Born in 1746, South is reported to have served in the French and Indian War and in the Revolution. We know that he secured the warrant for “South Hall”, 211 acres on the north side of Chartiers Creek in the Presto area, just west of the Neville plantation at Woodville. He married Euphemia Nixon and sired ten children before passing away in 1811 and being buried at St. Luke’s. The celebration included military re-enactors, civilian re-enactors performing period dances, booths representing historical organizations, and tours of the historic church and cemetery.   

This week’s event at Woodville was an impressive display of military miniatures (toy soldiers), curated by Dave Frankowski, a significant figure in local historical organizations. The displays, located on the wrap-around porch of the Neville House, ran the historical gamut from Ancient Egypt to the Twentieth Century. The Egyptian Diorama was particularly impressive, with hundreds of archers and spear carriers defending a large temple against an equally large number of Roman Legionnaires.

My favorite, of course, was a diorama representing the Gettysburg battlefield late in the afternoon of Day One (July 1, 1863). This engagement is quite familiar to me for several reasons. The 149th Pennsylvania Infantry Regiment (also known as the 2nd Bucktail Regiment) was in position behind the fence row along the Cashtown Pike facing the 45th North Carolina Infantry, now in control of “the railroad cut”.  Company D of the 149th, organized in the Robinson Run area and commanded by Captain James Glenn, was one of three volunteer companies from the Chartiers Valley area that saw heavy action at Gettysburg.
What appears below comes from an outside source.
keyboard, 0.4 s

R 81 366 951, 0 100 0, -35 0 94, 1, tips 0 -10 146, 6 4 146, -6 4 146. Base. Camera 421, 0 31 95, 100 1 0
Directly behind them, in the diorama, was a large stone-ended bank barn, known locally as the MacPherson Barn. When my daughter and I visited Gettysburg two years ago, this barn was a “must be seen” destination for us. My great-great-great-grandfather, Andrew Oyler, and his three brothers were well-known builders of this style of barn in the early 1800s. Since it was built in 1820 just twenty-five miles from their home in Chambersburg, I strongly suspect they were its builders.

I was also pleased to see that Mr. Frankowski had borrowed one of Ken Schwartz’ papier mache figures from the Bridgeville Area Historical Society and included it in the display. The one he chose was a favorite of mine, a Revolutionary War soldier about ten inches high. The Society is fortunate to have a collection of Schwartz’ figures; they warrant a visit to the History Center.

Other notable dioramas were “The Charge of the Light Brigade”, the British army in the Sudan, and Mr. Frankowski’s impressive “The Long Grey Line”, hundreds of cadets in formation on the famous West Point Parade Ground. It has been many decades since I fought World War II battles with lead soldiers on our living room carpet; I am envious of the folks who have pursued this hobby to the extent these exhibitors have.

We are fortunate to be living in a region with a rich historical heritage, containing so many relevant historical facilities staffed with enthusiastic, knowledgeable volunteer docents. It behooves us to support them with equal enthusiasm.